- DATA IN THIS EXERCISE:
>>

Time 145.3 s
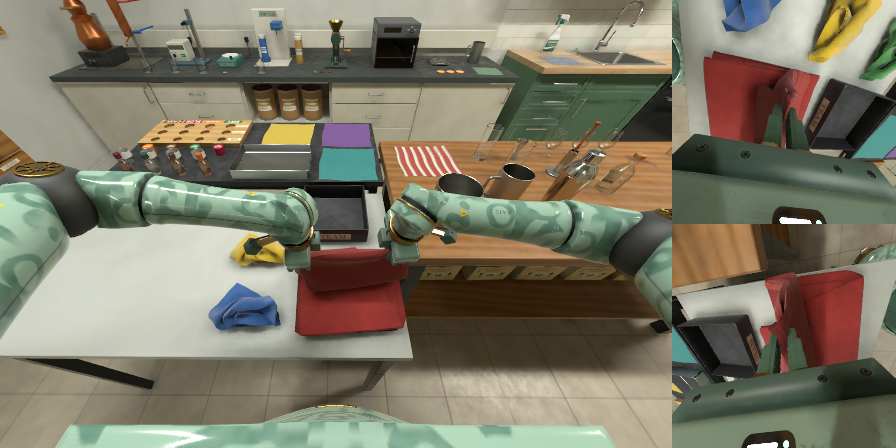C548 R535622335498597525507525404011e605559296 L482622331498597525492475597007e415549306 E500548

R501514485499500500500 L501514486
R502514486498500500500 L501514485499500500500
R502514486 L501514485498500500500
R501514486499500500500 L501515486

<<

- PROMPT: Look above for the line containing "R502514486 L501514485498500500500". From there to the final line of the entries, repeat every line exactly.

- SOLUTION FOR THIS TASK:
R502514486 L501514485498500500500
R501514486499500500500 L501515486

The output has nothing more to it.